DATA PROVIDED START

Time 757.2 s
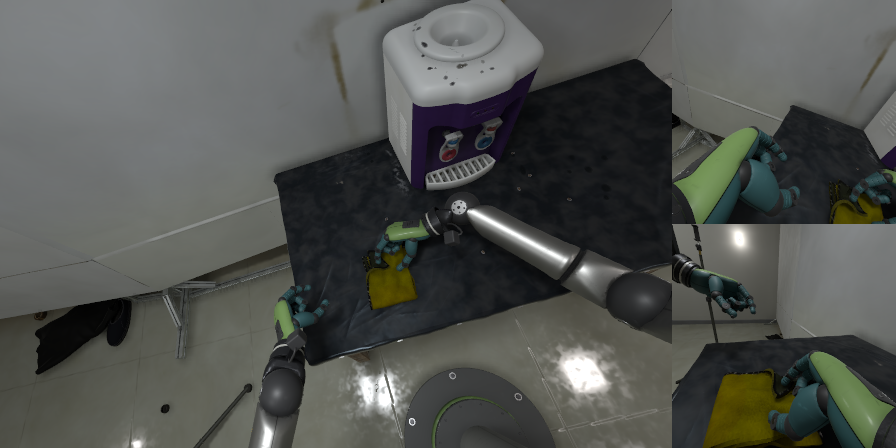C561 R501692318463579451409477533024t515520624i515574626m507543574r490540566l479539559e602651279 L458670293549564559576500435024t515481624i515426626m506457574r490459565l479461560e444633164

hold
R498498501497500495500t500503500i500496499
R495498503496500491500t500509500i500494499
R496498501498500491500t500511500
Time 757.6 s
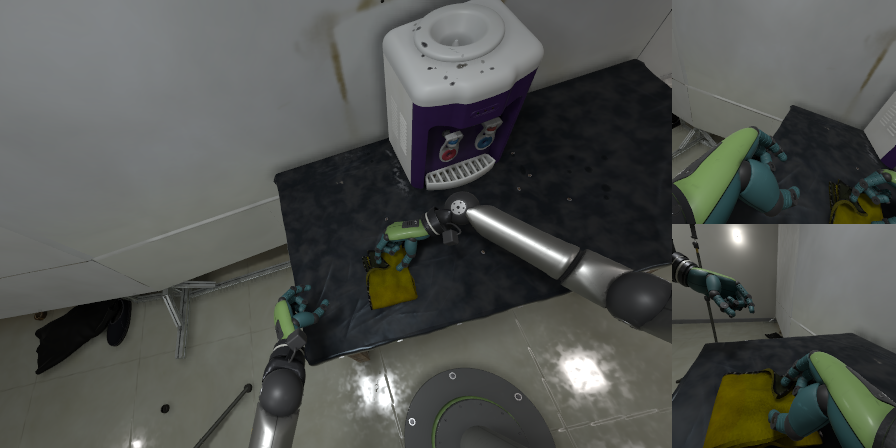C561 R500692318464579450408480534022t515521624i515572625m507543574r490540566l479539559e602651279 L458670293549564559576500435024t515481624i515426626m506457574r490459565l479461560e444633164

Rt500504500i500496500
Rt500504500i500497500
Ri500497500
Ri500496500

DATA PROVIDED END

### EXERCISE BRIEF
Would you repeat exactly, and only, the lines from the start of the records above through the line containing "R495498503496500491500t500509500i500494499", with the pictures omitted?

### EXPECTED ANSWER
Time 757.2 s
C561 R501692318463579451409477533024t515520624i515574626m507543574r490540566l479539559e602651279 L458670293549564559576500435024t515481624i515426626m506457574r490459565l479461560e444633164

hold
R498498501497500495500t500503500i500496499
R495498503496500491500t500509500i500494499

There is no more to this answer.